Marinette hummed, looking up to see Robin casually leaning against one of the pillars. She screeched, backtracking in surprise until her brain fully registered who it was. “Um, hey?”
Robin blushed. “I know I shouldn’t be in your room unannounced but… I saw that you needed help.” He gestured to her dress. “And I thought if you needed a pair of extra hands, I could…?”
Marinette bit her lip. “I suppose.” She smiled. “Alright, come here and I’ll run you through quickly.” She glanced at the clock, and quickly checked to make sure that Plagg was safely hidden in a little crevasse behind numerous fabrics and organisation shelves on her desk. “We have… Ten minutes until my friends get here. I need to have my dress done by then.”
She quickly ran him through the process of sewing each pearl, and to no surprise, Robin was an attentive learner and was basically, the definition of delicate. His first pearl had been a little shaky, but the one after his first was near- If not- Perfect. He had even distributed the sparkles around the pearls proportionally- And that was something that took loads of practice. It had taken her weeks to perfect that skill, and he got the whole thing perfect after watching her just once.
“There we go.” Marinette smiled, snapping off the thread as the last pearl went in securely. With the two of them working, fuelled by fiery determination- They’d finished the dress in no time.
“I’ll be there.” He said, breaking the satisfying silence between the two of them. She looked up in surprise, the sheer happiness in her bluebell eyes making him blush excessively. “I’ll go there in my civilian identity, so you won’t see me- But I’ll be there.” He told her, smiling shyly. “Good luck.”

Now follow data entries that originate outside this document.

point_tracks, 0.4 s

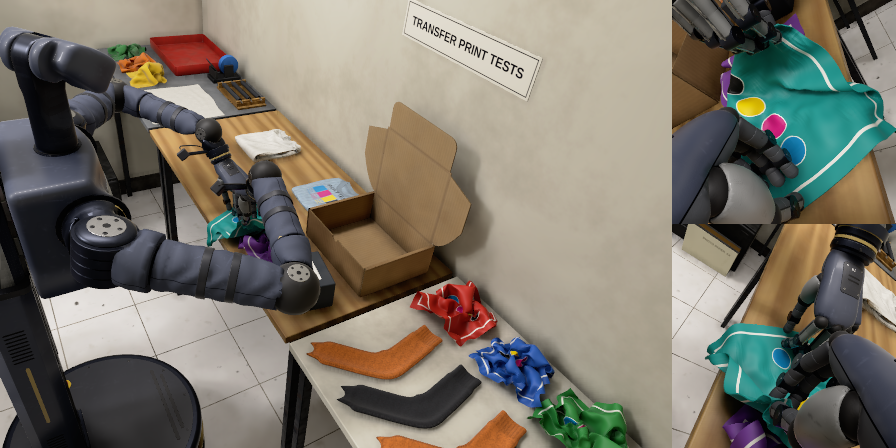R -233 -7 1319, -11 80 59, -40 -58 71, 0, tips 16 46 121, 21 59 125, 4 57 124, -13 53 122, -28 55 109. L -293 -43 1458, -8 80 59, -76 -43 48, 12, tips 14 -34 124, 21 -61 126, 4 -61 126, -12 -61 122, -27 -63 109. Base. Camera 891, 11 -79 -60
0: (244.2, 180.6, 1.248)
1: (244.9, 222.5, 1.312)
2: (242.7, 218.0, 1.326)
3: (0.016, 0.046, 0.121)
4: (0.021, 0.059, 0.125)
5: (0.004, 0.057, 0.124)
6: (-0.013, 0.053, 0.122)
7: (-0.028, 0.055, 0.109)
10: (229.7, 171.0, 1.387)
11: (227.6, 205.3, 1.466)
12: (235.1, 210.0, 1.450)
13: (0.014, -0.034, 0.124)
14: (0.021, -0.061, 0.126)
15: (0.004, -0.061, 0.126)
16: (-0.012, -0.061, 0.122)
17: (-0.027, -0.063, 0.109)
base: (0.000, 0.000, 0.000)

Marinette coughed, her cheeks blossoming in scarlet, secretly really pleased that he had bothered to find out and to tell her. “Could I.. Get a good luck kiss?”

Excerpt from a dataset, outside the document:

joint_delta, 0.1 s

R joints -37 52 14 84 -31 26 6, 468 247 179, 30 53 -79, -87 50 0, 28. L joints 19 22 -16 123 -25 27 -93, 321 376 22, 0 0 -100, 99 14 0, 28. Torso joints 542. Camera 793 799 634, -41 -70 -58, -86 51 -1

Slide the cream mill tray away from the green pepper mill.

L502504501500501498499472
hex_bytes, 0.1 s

He pulled her close, dipping her by the waist as he pressed a soft kiss to her lips, the little squeal escaping her throat almost making him growl possessively.
“Good luck, angel.” Robin whispered, shooting his grappling hook out before leaping from the balcony.

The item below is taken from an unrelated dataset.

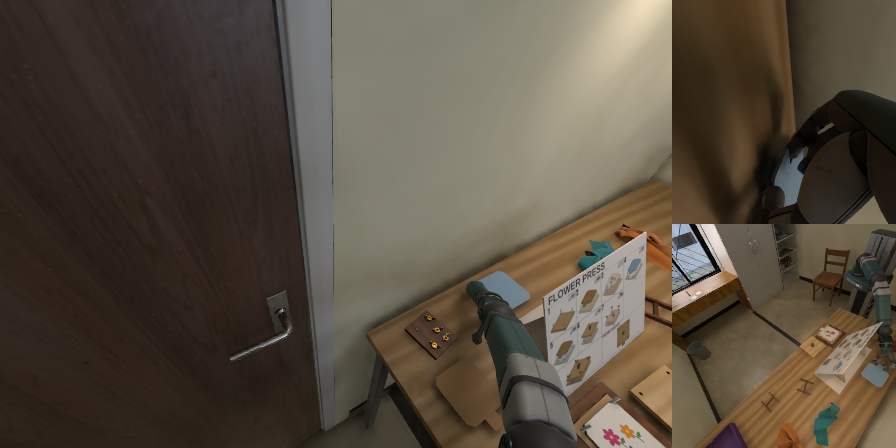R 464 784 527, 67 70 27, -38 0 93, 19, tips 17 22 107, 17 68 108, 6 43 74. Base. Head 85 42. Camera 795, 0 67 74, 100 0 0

Marinette watched, dazed as he left, her fingers rising to touch where he’d kissed her.
“Marinette! I’m ready to rock that runway!” Chloe announced her arrival, slipping out of the trapdoor, snapping Marinette out of her daze.
“R-Right.” The bluenette stuttered. “Right. The runway.”
—
That was by far, Damian’s second kiss, and he couldn’t have been anymore flustered. It did bother him- He wanted her to love his civilian identity, too, so maybe one day he’d tell her- But as of then… He touched his lips, still slightly tainted with Marinette’s chapstick, and blushed.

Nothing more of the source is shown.